The next step is to periodically execute the rollover API which rolls the write alias to a new index based on supplied conditions. The command also adds a new index to the read alias to make new data available for search.

docker run -it --rm --net=host -e CONDITIONS='{"max_age": "2d"}' jaegertracing/jaeger-es-rollover:latest rollover  http://localhost:9200 # <1>

<1> The command rolls the alias over to a new index if the age of the current write index is older than 2 days. For more conditions see Elasticsearch docs.

The next step is to remove old indices from read aliases. It means that old data will not be available for search. This imitates the behavior of --es.max-span-age flag used in the default index-per-day deployment. This step could be optional and old indices could be simply removed by index cleaner in the next step.

docker run -it --rm --net=host -e UNIT=days -e UNIT_COUNT=7 jaegertracing/jaeger-es-rollover:latest lookback  http://localhost:9200 # <1>

<1> Removes indices older than 7 days from read alias.

Remove old data

The historical data can be removed with the jaeger-es-index-cleaner that is also used for daily indices.

docker run -it --rm --net=host -e ROLLOVER=true jaegertracing/jaeger-es-index-cleaner:latest 14 http://localhost:9200 # <1>

<1> Remove indices older than 14 days.

Elasticsearch ILM support

Experimental feature added in release v1.22.0.

Supported Elasticsearch versions: 7.x

Elasticsearch ILM automatically manages indices according to performance, resiliency, and retention requirements.

For example:

  • Rollover to a new index by size (bytes or number of documents) or age, archiving previous indices
  • Delete stale indices to enforce data retention standards
Enabling ILM support
  • Create an ILM policy in elasticsearch named jaeger-ilm-policy.
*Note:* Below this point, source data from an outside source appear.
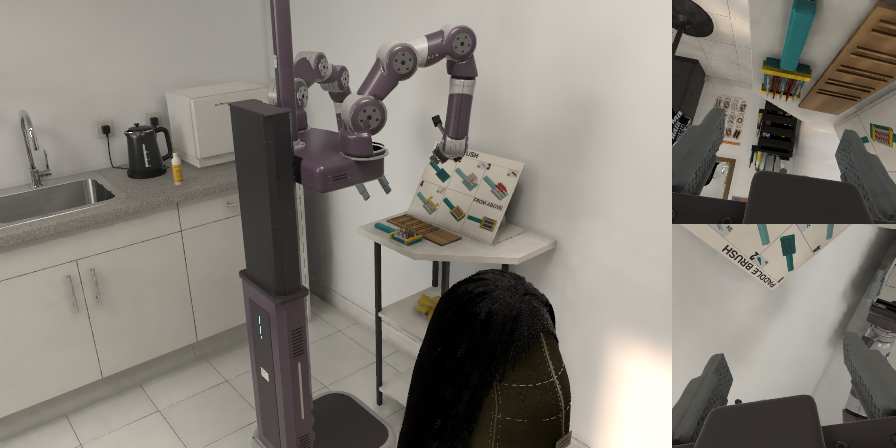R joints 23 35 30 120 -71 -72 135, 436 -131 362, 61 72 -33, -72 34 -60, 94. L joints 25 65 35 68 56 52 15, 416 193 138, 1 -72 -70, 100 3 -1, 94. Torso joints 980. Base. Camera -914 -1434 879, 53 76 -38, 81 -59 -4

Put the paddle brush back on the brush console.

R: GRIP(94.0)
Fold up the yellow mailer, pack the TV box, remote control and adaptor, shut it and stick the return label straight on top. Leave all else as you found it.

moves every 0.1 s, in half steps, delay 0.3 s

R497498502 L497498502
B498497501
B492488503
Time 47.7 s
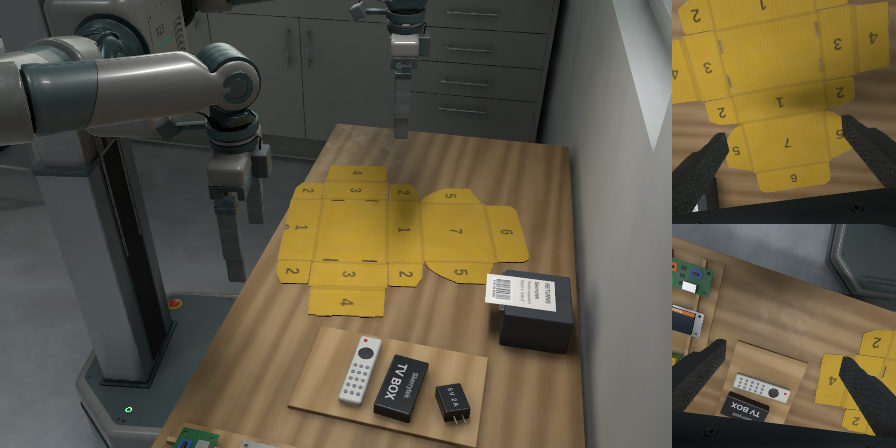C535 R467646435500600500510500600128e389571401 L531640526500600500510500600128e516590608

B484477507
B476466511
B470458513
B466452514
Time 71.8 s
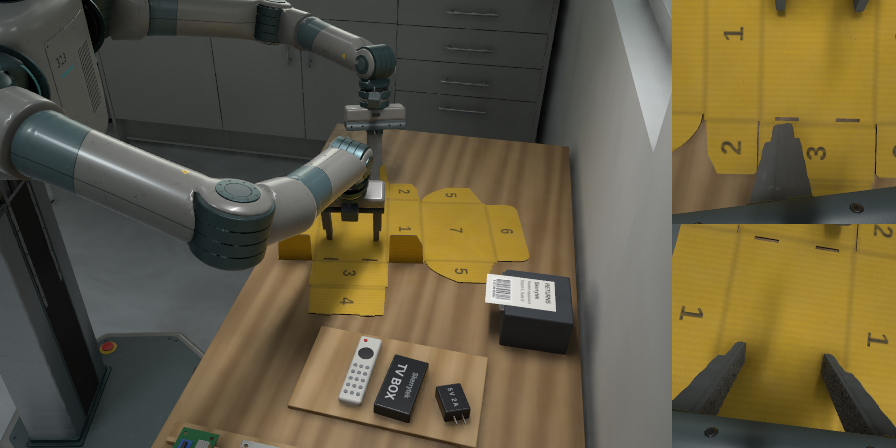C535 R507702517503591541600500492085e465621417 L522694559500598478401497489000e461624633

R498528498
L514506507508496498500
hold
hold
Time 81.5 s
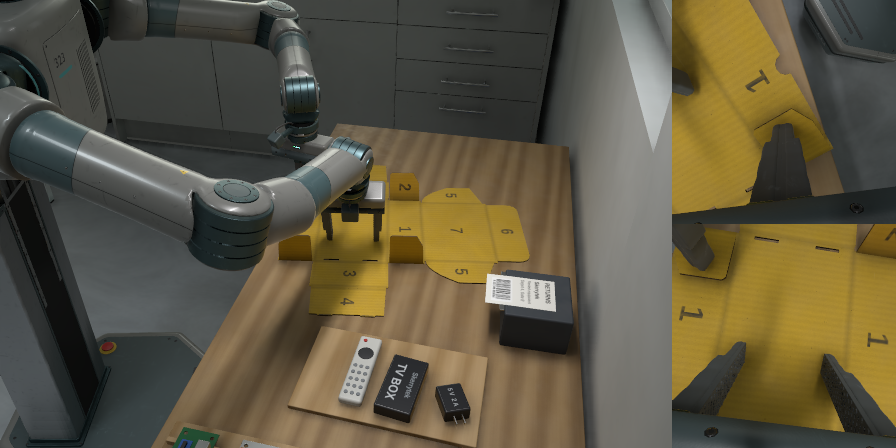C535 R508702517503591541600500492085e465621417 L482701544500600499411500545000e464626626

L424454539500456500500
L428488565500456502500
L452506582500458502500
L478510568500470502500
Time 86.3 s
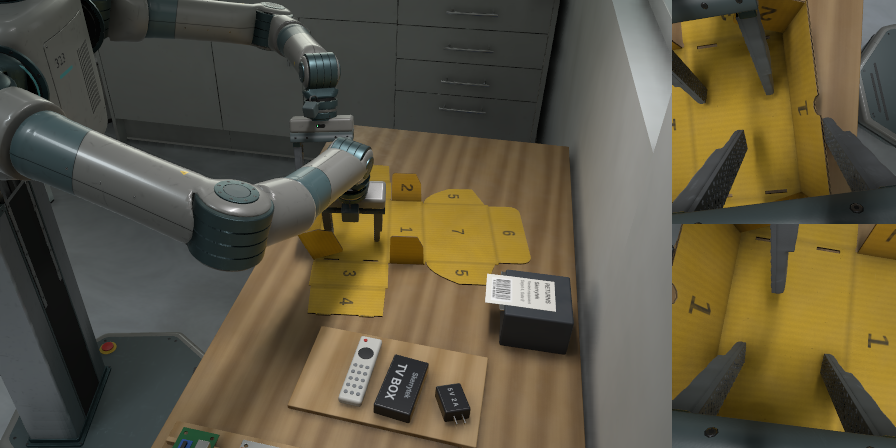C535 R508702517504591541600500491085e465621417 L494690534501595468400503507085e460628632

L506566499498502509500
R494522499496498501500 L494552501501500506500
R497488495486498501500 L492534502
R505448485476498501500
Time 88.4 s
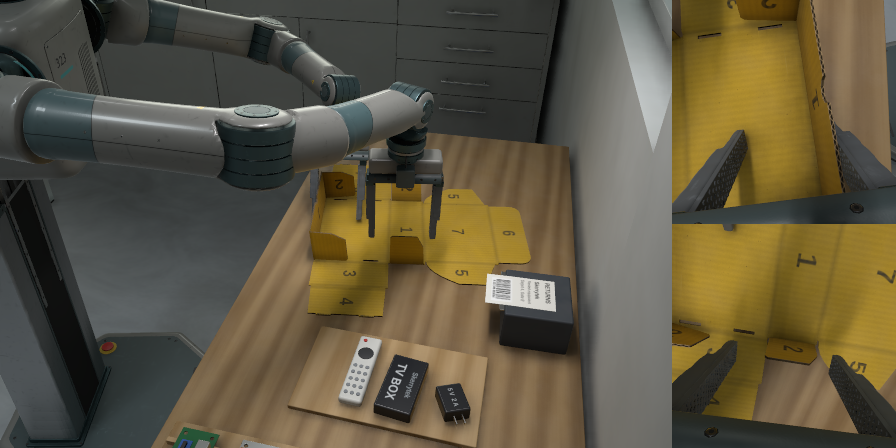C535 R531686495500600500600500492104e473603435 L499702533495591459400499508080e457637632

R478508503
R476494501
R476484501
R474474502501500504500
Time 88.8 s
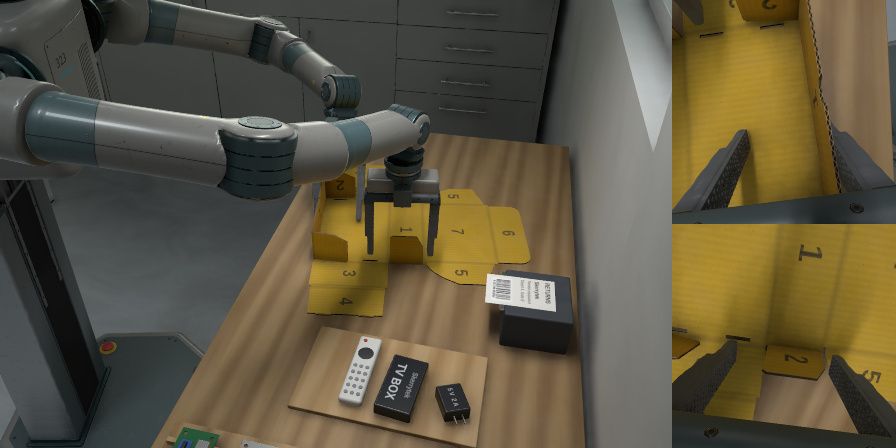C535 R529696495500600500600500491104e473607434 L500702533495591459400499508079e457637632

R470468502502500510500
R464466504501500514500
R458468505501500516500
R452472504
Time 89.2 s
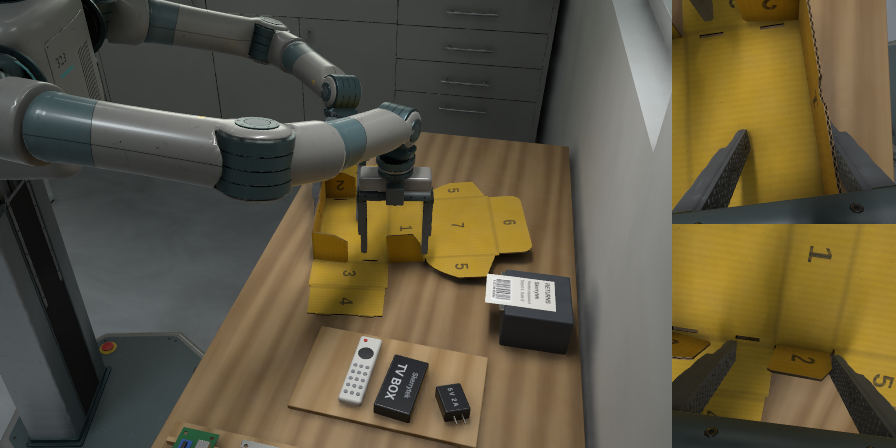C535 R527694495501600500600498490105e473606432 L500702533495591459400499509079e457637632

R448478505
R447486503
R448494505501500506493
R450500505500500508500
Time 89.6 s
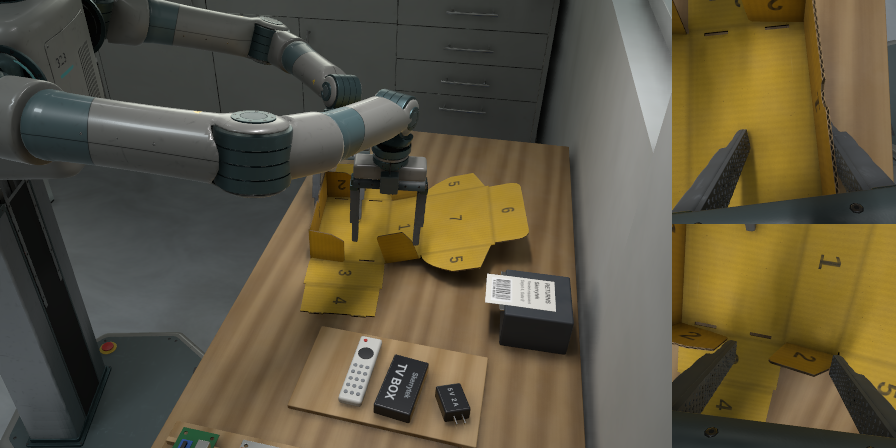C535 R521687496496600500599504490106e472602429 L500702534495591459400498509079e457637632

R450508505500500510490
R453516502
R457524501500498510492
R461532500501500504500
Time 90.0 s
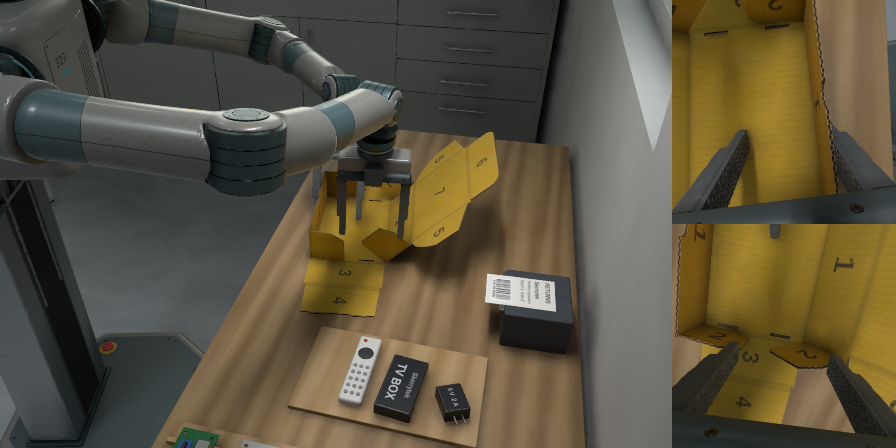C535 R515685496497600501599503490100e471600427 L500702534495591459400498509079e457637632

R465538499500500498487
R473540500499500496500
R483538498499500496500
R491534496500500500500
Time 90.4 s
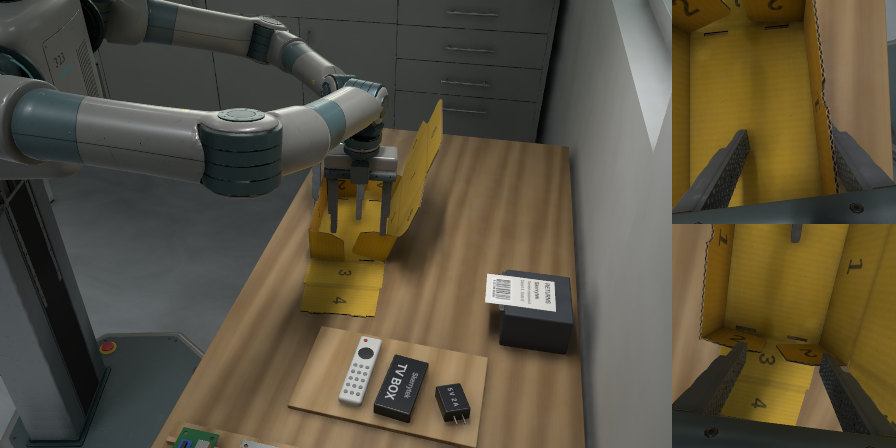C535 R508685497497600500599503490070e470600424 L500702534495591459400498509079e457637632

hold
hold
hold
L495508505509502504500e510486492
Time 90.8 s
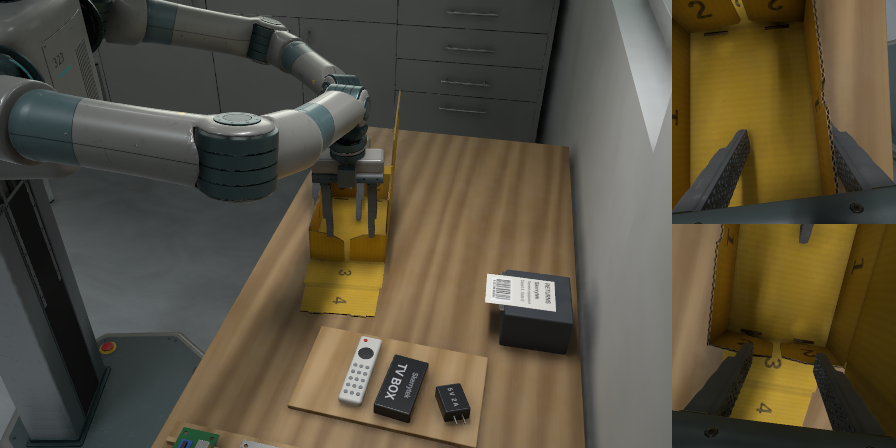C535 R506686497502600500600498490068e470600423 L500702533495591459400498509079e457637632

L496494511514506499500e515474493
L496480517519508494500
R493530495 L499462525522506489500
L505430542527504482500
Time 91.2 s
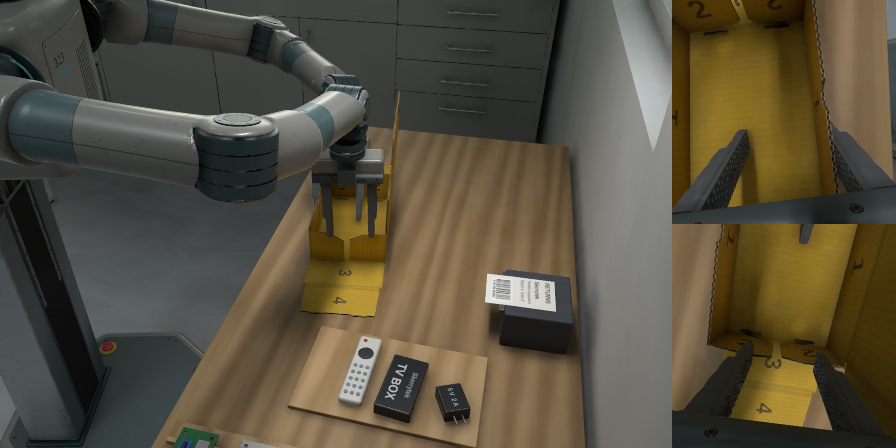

    For example, the following policy will rollover the “active” index when it is older than 1m and delete indices that are older than 2m.

    curl -X PUT http://localhost:9200/_ilm/policy/jaeger-ilm-policy \
    -H 'Content-Type: application/json; charset=utf-8' \
    --data-binary @- << EOF
      "policy": {
        "phases": {
          "hot": {
            "min_age": "0ms",
            "actions": {
              "rollover": {
                "max_age": "1m"
              "set_priority": {
                "priority": 100
          "delete": {
            "min_age": "2m",
            "actions": {
              "delete": {}
  • Run elasticsearch initializer with ES_USE_ILM=true:

    docker run -it --rm --net=host -e ES_USE_ILM=true jaegertracing/jaeger-es-rollover:latest init http://localhost:9200 # <1>

    <1> If you need to initialize archive storage, add -e ARCHIVE=true.

    While initializing with ILM support, make sure that an ILM policy named jaeger-ilm-policy is created in Elasticsearch beforehand (see the previous step), otherwise the following error message will be shown:

    “ILM policy jaeger-ilm-policy doesn’t exist in Elasticsearch. Please create it and rerun init”

    After the initialization, deploy Jaeger with --es.use-ilm=true, --es.use-aliases=true and --es.create-index-templates=false.

Upgrade Elasticsearch version

Elasticsearch defines wire and index compatibility versions. The index compatibility defines the minimal version a node can read data from. For example Elasticsearch 7 can read indices created by Elasticsearch 6, however it cannot read indices created by Elasticsearch 5 even though they use the same index mappings. Therefore upgrade from Elasticsearch 6 to 7 does not require any data migration. However, upgrade from Elasticsearch 5 to 7 has to be done through Elasticsearch 6 and wait until indices created by ES 5.x are removed or explicitly reindexed.

Refer to the Elasticsearch documentation for wire and index compatibility versions. Generally this information can be retrieved from root/ping REST endpoint.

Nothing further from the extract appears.